A few things follow directly from the data.

Minimize the round trips. The corruption compounds with the number of delegated interactions. A workflow that hands a document to a model once and validates the output is in far better shape than one that lets an agent iterate on the same file twenty times. When you architect a pipeline, count the interactions the way you would count GB through processing.

Keep the original immutable and hash it. The single best defense against silent content drift is a pristine, hashed copy of the source that never touches the model. If you can compare the produced version against an untouched original — programmatically, not by eye — you turn a silent failure into a loud one. This is old forensic discipline, and DELEGATE-52 just made it non-negotiable for any AI-touched production.

Scope the AI to retrieval, not mutation, wherever you can. A model that finds the responsive documents and points at the privileged passages is doing classification — the thing the TAR framework already knows how to defend. A model that rewrites, redacts, or re-renders the content is doing the thing the benchmark says it does badly. Keep the AI on the search side of the line as long as the matter allows.

Demand the audit trail, and read it. Every redaction, every reclassification, every transformation should produce a log. The agentic systems that degrade the most are also the ones whose vendors are least eager to surface what happened inside the loop. If a tool cannot tell you what it changed and why, it is not ready for an evidentiary workflow, no matter how good the demo looked.

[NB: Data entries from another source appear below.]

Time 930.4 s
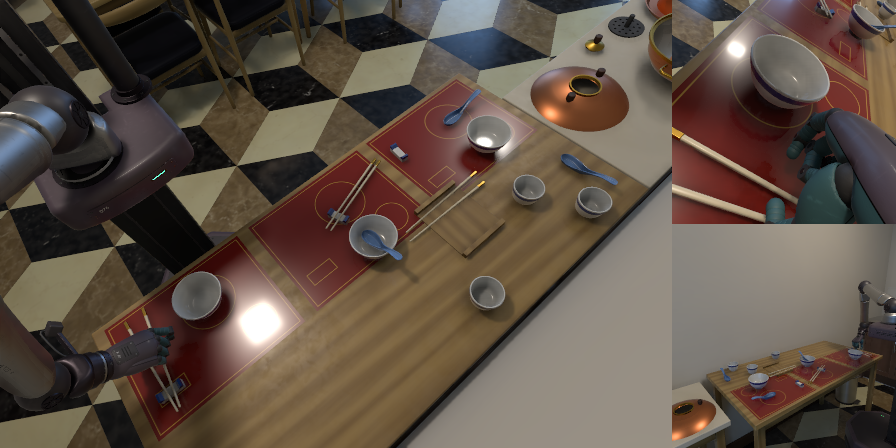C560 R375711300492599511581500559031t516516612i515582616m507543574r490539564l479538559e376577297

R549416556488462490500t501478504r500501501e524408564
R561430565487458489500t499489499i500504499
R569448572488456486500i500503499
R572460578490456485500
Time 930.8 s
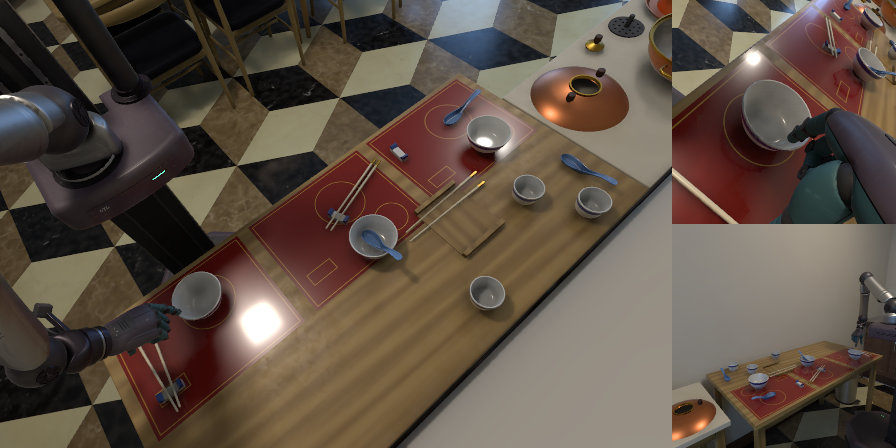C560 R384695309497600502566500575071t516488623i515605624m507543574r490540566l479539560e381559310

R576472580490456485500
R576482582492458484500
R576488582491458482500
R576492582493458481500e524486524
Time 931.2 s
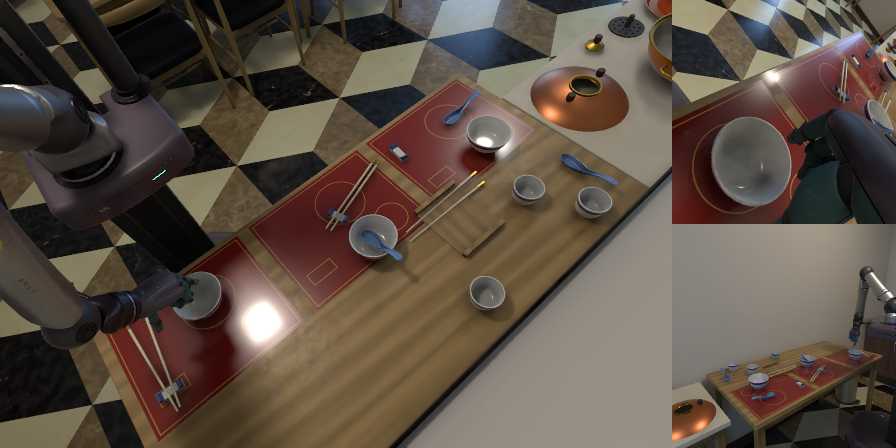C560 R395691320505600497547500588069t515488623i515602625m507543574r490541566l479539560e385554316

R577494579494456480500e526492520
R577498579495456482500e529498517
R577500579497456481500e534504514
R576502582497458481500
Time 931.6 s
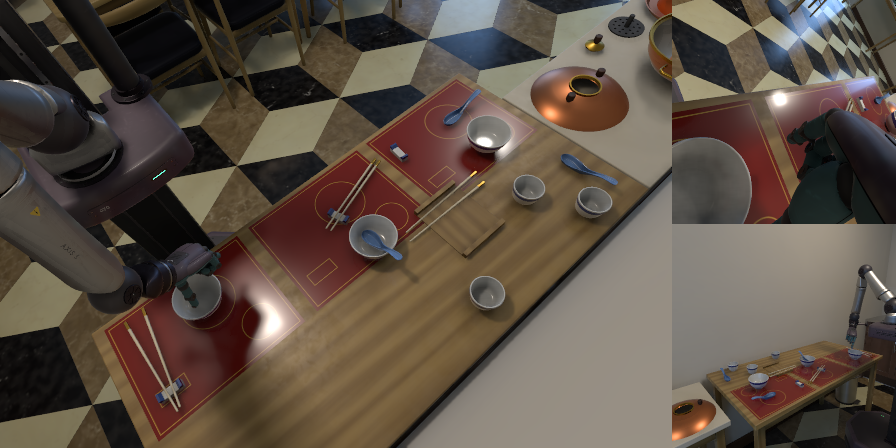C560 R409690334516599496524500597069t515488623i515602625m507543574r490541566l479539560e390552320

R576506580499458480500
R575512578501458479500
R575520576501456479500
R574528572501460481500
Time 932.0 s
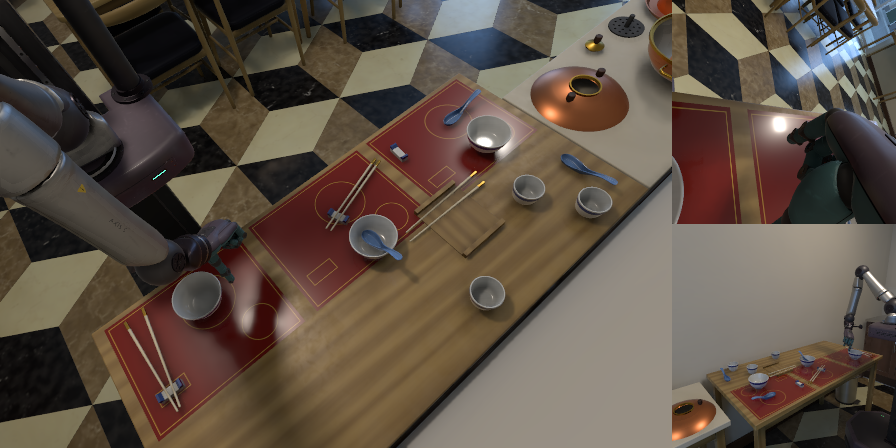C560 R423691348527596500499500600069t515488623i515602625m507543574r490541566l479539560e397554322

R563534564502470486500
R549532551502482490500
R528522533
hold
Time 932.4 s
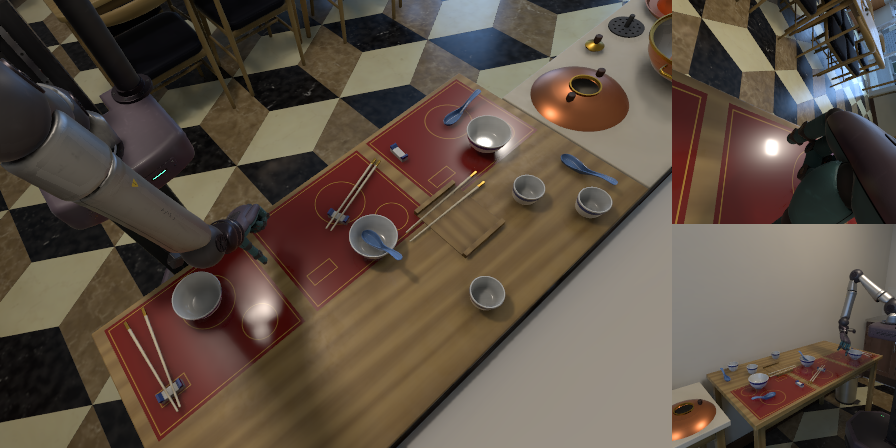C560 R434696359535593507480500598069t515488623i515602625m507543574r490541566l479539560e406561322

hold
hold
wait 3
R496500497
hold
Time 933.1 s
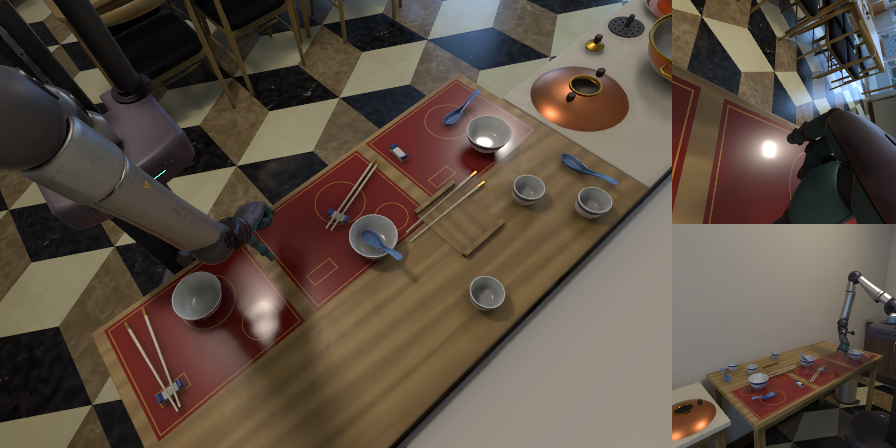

Validate on a sample, every matter, every time. Not once during procurement. A human-reviewed sample of AI-touched documents, checked against originals, is the only thing standing between you and a 25 percent corruption rate you cannot see.

Mindmap of countermeasures against AI document drift, grouped into architecture, integrity, defensibility, and procurement

Figure 4: The countermeasures DELEGATE-52 implies are mostly old forensic discipline applied to a new failure mode — keep an untouched original, limit delegation, and verify against the source rather than against your last clean run.

The direction of travel is the worry

The uncomfortable part is that everything pushing the market is pushing toward more delegation, not less. The economics make sure of it. As law firm AI adoption deepens from a few thousand power users into genuine agentic, multi-step workflows, token costs stop being an invisible line bundled into a platform fee and start becoming a visible, metered expense — and the response, predictably, will be to let the agent do more on its own to justify the spend.^[11] The vendor incentive runs the same direction: autonomy demos better than supervision, and "you still have to check its work" has never sold a seat.

That is the gap DELEGATE-52 exposes, and it is the same gap I keep running into across every one of these stories. The benchmark says competence and reliability are different things, and the market is pricing them as if they were identical. The firm with the budget for a second human pass over every AI-touched production will catch the silent 25 percent. The plaintiff's shop running lean, that finally got AI review because it was the only way to afford the matter at all, is the one most likely to produce a corrupted record and never know — because the corruption was designed, by frontier-model competence, to look exactly like clean work.

So check the work. Hash the originals. Count the round trips. Treat the confident, fluent, helpful machine as the most dangerous kind of unreliable narrator, because the benchmark just put a number on exactly how unreliable it is. I read every line of this post before it went out. Your production set has a stronger claim on that kind of attention than a blog does.